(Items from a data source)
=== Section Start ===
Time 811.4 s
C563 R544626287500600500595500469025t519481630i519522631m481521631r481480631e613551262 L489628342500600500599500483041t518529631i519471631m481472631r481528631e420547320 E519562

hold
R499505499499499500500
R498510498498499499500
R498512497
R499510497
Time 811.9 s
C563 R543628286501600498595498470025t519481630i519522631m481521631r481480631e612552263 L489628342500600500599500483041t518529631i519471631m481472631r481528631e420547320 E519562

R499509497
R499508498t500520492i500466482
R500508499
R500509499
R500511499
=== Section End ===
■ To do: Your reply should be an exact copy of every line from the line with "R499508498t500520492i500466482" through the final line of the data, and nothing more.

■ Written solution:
R499508498t500520492i500466482
R500508499
R500509499
R500511499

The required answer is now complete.